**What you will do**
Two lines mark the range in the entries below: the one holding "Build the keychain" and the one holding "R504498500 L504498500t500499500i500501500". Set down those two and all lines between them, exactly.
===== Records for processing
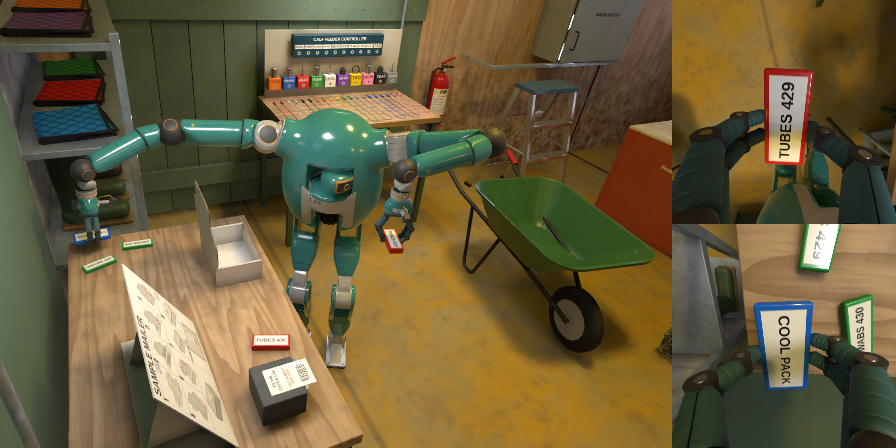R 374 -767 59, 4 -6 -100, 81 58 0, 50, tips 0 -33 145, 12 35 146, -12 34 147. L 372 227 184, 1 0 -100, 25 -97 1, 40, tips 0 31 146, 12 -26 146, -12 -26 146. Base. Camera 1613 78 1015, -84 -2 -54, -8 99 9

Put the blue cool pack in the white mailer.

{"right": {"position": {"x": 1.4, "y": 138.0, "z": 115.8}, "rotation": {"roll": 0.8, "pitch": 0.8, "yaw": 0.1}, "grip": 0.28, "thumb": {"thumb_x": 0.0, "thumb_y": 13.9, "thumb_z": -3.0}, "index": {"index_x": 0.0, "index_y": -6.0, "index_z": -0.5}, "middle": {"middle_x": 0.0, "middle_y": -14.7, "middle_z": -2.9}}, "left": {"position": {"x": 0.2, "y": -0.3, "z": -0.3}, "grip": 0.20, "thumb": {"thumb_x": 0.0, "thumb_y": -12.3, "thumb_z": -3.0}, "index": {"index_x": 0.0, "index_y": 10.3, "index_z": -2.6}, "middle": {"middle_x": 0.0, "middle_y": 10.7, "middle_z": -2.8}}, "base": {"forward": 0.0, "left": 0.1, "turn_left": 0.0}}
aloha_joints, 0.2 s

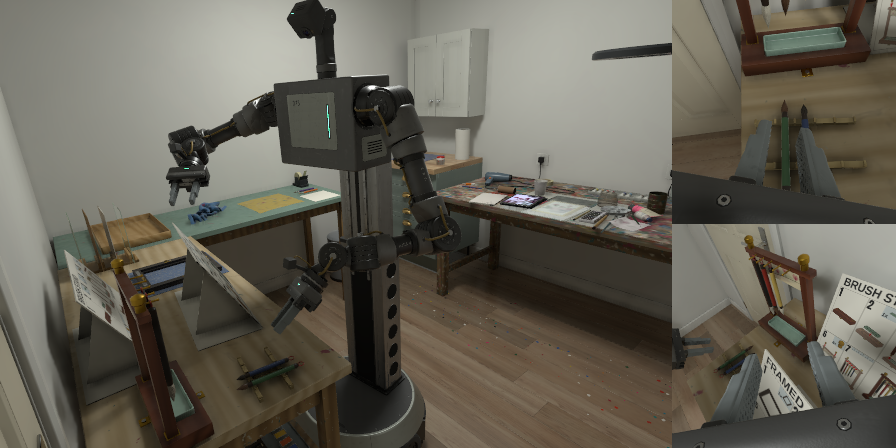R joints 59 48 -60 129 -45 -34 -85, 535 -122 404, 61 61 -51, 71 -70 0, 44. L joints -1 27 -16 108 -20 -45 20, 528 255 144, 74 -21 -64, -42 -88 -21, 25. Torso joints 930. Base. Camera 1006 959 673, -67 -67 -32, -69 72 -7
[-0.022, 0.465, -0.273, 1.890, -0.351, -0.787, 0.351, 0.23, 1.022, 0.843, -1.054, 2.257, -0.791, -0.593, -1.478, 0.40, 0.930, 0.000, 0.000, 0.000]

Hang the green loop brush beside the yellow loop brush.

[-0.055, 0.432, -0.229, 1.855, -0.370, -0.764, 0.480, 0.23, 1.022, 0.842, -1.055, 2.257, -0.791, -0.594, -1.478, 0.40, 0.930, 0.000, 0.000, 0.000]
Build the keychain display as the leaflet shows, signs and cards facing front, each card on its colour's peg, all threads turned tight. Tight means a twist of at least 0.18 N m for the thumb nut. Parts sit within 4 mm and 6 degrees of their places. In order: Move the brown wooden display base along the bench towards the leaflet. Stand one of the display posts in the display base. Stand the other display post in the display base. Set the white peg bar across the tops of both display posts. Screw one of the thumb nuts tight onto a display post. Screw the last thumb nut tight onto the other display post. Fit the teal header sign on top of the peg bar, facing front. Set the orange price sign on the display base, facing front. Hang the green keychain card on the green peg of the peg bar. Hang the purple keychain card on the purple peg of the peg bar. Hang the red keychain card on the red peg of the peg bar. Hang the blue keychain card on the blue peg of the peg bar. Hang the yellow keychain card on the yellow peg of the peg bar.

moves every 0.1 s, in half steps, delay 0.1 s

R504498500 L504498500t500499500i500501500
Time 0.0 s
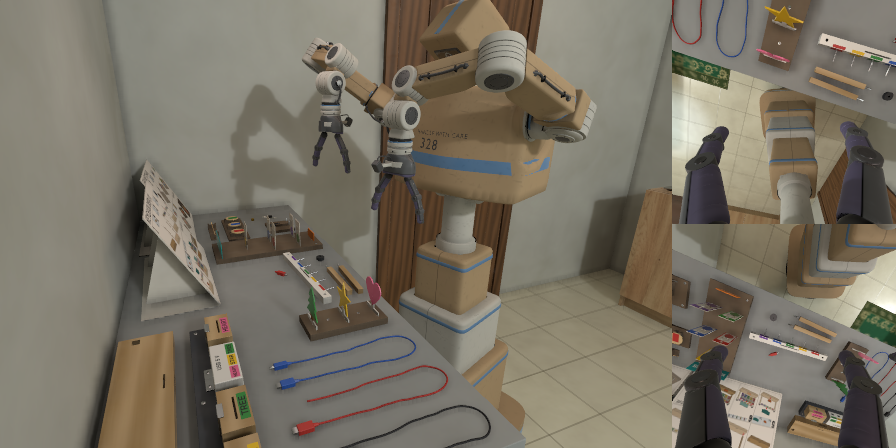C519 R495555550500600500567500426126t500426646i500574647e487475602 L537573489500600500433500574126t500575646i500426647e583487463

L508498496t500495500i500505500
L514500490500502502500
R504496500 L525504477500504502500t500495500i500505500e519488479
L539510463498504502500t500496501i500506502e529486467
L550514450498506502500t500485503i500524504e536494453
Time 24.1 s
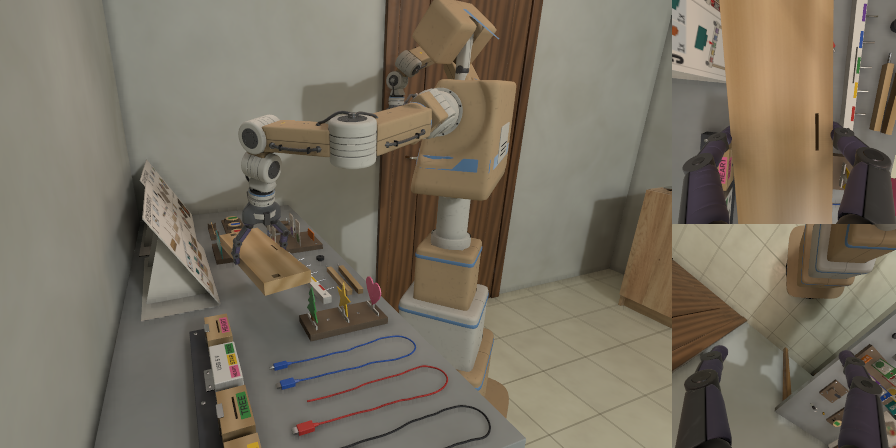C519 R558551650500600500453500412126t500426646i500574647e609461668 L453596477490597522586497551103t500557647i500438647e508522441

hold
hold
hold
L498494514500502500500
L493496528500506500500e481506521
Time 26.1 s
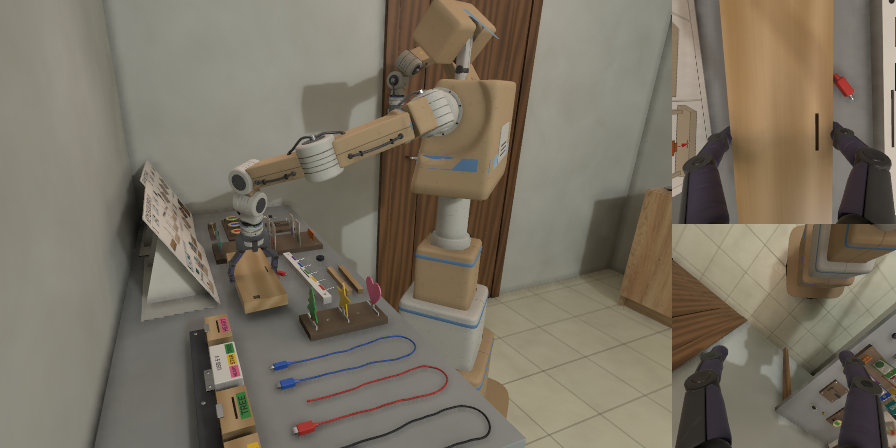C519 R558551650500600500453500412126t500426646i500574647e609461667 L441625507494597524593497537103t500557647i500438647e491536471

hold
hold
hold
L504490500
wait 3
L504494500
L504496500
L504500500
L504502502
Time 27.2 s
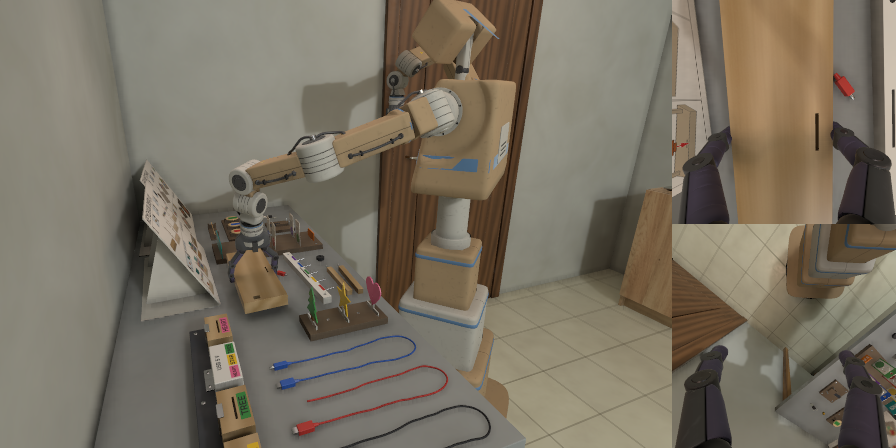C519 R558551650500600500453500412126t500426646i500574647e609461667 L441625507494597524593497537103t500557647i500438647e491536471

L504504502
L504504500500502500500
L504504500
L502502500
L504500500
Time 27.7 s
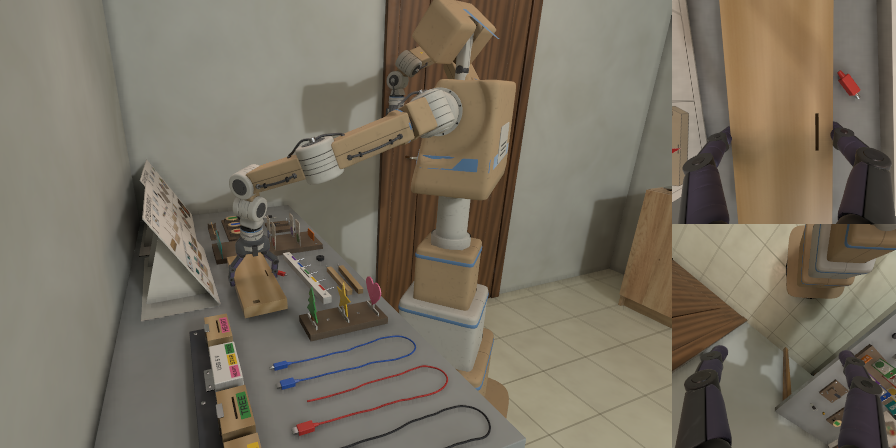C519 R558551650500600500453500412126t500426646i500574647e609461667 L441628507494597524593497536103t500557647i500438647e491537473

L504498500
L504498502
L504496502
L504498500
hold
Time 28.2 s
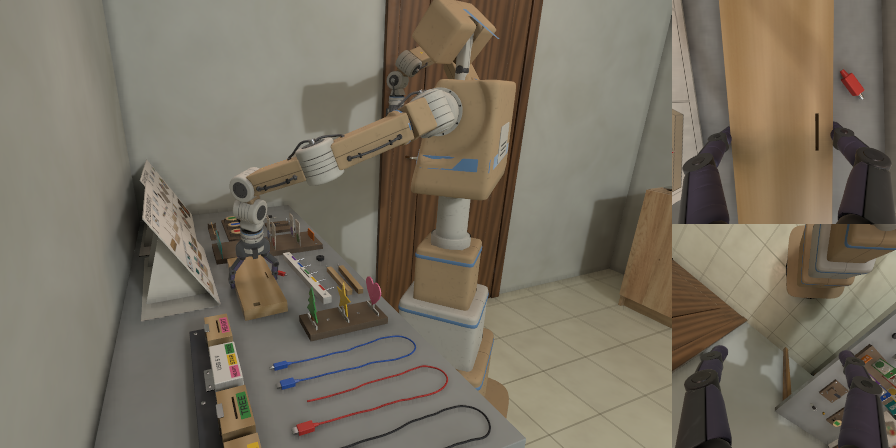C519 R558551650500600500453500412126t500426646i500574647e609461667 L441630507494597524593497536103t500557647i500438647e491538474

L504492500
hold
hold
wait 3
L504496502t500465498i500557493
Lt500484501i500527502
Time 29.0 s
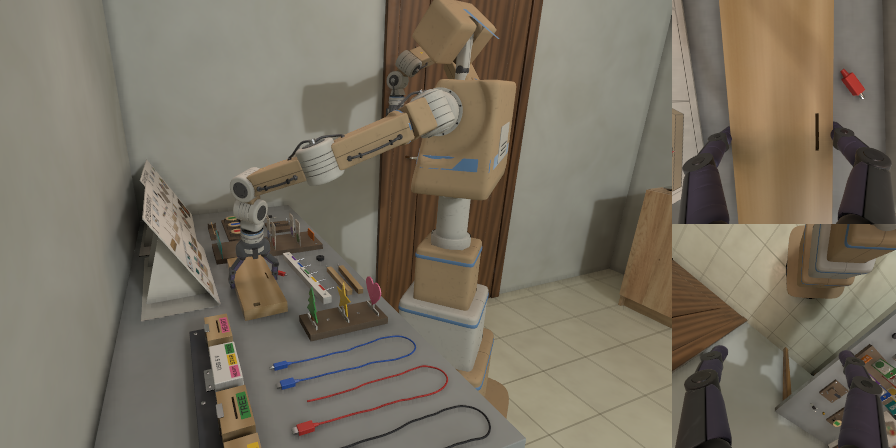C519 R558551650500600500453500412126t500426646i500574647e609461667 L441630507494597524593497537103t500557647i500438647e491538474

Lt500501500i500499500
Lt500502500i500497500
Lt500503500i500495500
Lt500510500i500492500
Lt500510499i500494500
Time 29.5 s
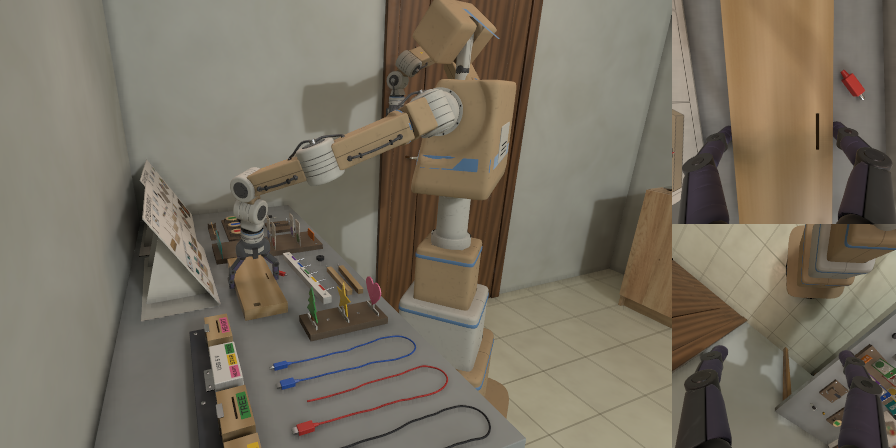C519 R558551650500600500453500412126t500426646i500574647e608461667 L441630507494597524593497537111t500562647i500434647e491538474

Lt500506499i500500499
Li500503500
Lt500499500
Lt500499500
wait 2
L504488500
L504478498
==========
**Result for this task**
Build the keychain display as the leaflet shows, signs and cards facing front, each card on its colour's peg, all threads turned tight. Tight means a twist of at least 0.18 N m for the thumb nut. Parts sit within 4 mm and 6 degrees of their places. In order: Move the brown wooden display base along the bench towards the leaflet. Stand one of the display posts in the display base. Stand the other display post in the display base. Set the white peg bar across the tops of both display posts. Screw one of the thumb nuts tight onto a display post. Screw the last thumb nut tight onto the other display post. Fit the teal header sign on top of the peg bar, facing front. Set the orange price sign on the display base, facing front. Hang the green keychain card on the green peg of the peg bar. Hang the purple keychain card on the purple peg of the peg bar. Hang the red keychain card on the red peg of the peg bar. Hang the blue keychain card on the blue peg of the peg bar. Hang the yellow keychain card on the yellow peg of the peg bar.

moves every 0.1 s, in half steps, delay 0.1 s

R504498500 L504498500t500499500i500501500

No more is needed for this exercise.